I am worried otherwise as to why a scan of 120 jars would take so long
ak-iitb
@ak-iitb
@pombredanne using --package helped. Could you also tell me a way to removing the file information table from the report. I only want the licenses and copyright info but file info is automatically getting reported. I have only used the -pcl option.
Philippe Ombredanne
@pombredanne
@guddutopper which report?
Roshan Thomas
@Thomshan
I believe @guddutopper is referring to the HTML report. This was a problem for me as well since the file information table in the HTML report is massive in medium-large sized projects. MS Edge would constantly crash for me because there was just so much to render. I finally created a script to remove all lines pertaining to the file information table in the html file as a workaround.
Philippe Ombredanne
@pombredanne
@Thomshan @guddutopper ok, the HTML report is always going to be limited.
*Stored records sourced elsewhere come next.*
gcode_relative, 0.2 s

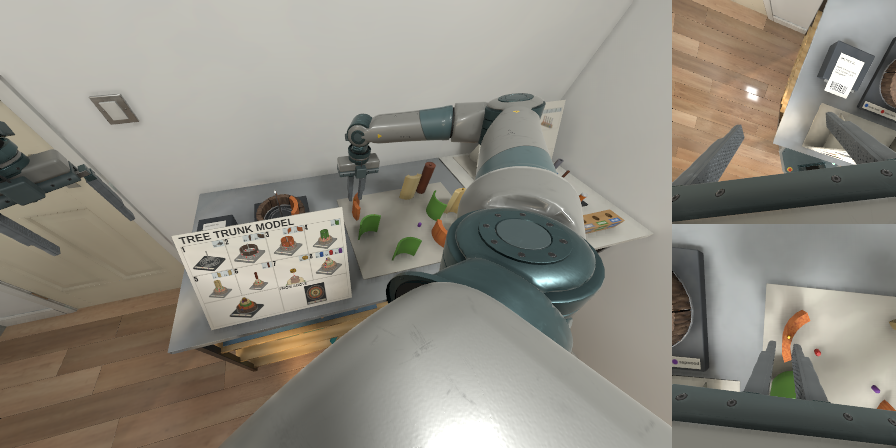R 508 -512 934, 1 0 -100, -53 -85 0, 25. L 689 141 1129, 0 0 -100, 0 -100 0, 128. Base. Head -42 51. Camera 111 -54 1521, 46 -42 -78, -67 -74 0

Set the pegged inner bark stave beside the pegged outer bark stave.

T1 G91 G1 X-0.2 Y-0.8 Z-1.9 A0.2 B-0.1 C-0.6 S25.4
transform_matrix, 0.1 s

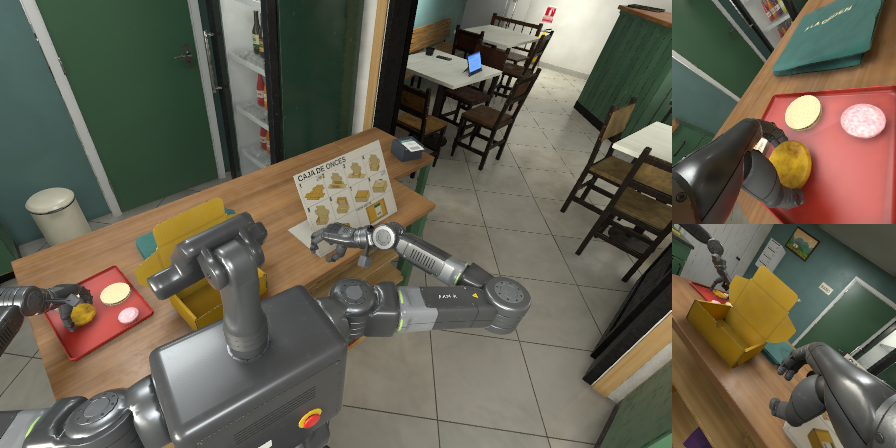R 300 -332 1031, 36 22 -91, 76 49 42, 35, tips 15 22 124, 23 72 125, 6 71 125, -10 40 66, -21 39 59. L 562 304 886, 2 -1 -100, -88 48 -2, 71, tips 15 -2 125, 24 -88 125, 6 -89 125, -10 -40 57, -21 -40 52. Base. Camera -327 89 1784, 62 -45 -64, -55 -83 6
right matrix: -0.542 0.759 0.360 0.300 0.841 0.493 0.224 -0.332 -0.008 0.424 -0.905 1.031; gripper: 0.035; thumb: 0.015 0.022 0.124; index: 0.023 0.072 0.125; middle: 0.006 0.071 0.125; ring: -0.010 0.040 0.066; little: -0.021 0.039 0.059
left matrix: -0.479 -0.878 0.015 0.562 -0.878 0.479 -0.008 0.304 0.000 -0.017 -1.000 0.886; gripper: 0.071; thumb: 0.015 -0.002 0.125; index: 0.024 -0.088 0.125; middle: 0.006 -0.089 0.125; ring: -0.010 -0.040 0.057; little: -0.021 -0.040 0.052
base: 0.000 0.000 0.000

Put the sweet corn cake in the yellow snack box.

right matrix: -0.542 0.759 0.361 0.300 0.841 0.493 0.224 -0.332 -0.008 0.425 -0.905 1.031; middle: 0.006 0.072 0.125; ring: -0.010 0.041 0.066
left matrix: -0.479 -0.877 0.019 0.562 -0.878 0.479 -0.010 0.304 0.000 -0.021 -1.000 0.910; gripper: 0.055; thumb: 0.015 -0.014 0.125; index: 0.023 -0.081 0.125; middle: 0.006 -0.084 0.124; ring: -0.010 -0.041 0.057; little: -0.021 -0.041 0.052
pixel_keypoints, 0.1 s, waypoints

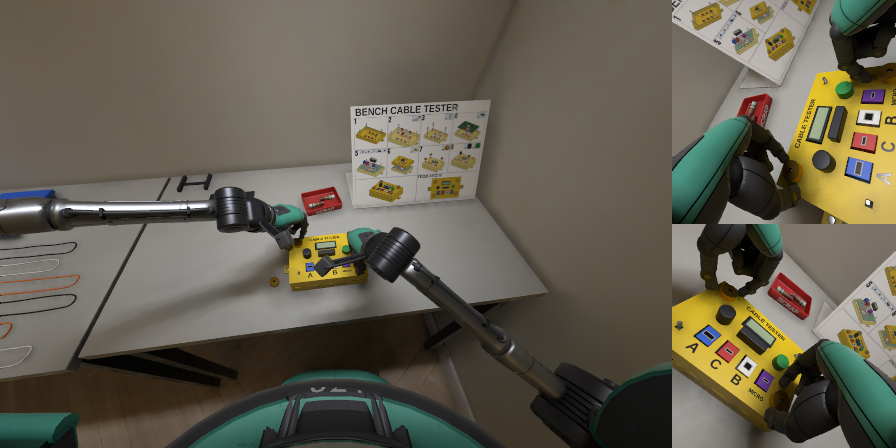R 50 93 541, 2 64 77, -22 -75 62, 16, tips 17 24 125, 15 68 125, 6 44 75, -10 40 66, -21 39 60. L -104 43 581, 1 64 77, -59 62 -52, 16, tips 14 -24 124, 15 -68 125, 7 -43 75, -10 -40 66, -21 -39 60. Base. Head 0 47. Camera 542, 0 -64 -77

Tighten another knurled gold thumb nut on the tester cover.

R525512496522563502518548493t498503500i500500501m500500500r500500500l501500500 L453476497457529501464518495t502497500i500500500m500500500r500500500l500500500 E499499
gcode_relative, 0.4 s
The volume of data really means the JSON is more appropriate as an input to the workbench.
alternatively we could get a plugin to help filter things out. In all cases, having an issue is much welcomed :P
Roshan Thomas
@Thomshan
I have a question with regard to scanning ".class" files. If I'm not wrong, ".class" files do not retain any comments in them (so there won't be any license text). I used scancode to run a scan on a jar (jaxen-1.1.3.jar) and scancode reported the presence of a proprietary license in one of the .class files of this jar (jaxen-1.1.3.jar-extract/org/jaxen/dom/NamespaceNode.class). I used an IDE to investigate and couldn't find anything at the line number reported by scancode. Any idea how/why this could have happened?
Philippe Ombredanne
@pombredanne

@Thomshan try this:
scancode --license --license-text --license-text-diagnostics --json-pp jaxen.json jaxen-1.1.3.jar-extract/org/jaxen/dom/NamespaceNode.class

the results:

          "start_line": 134,
          "end_line": 134,
          "matched_rule": {
            "identifier": "proprietary-license_276.RULE",
            "license_expression": "proprietary-license",
            "licenses": [
              "proprietary-license"
            ],
....
            "matcher": "2-aho",
            "rule_length": 4,
            "matched_length": 4,
            "match_coverage": 100.0,
            "rule_relevance": 100
          },
          "matched_text": "may not be modified"

and ...

$ strings jaxen-1.1.3.jar-extract/org/jaxen/dom/NamespaceNode.class | grep -A2 -B2 "may not be modified"
org/jaxen/dom/NamespaceNode
org/w3c/dom/DOMException
"Namespace node may not be modified
org.w3c.dom.Node
java/lang/Class

The thing is that 1. class files can contain copyright and licenses in literals and texts. 2. scancode does collect these strings in binaries

the fix is going to add a new RULE with this .yml is_false_positive: yes some notes: not a license reference, seen in Jaxen and this text in .RULE : node may not be modified
note that on https://repo1.maven.org/maven2/jaxen/jaxen/1.1.3/jaxen-1.1.3-sources.jar $ scancode --license --license-text --license-text-diagnostics --json-pp - jaxen-1.1.3-sources.jar-extract/org/jaxen/dom/NamespaceNode.java will also match the same text
Philippe Ombredanne
@pombredanne
using --license-text to get the match text lines (and additionally and optionally --license-text-diagnostics to only get the strictly matched words) is useful to find possible errors
Also proprietary-license_276.RULE relevance should NOT be 100 but rather 70 ... as this is not a super conclusive short rule, as witnessed by your problem.
Do you mind to draft a ticket with all these details?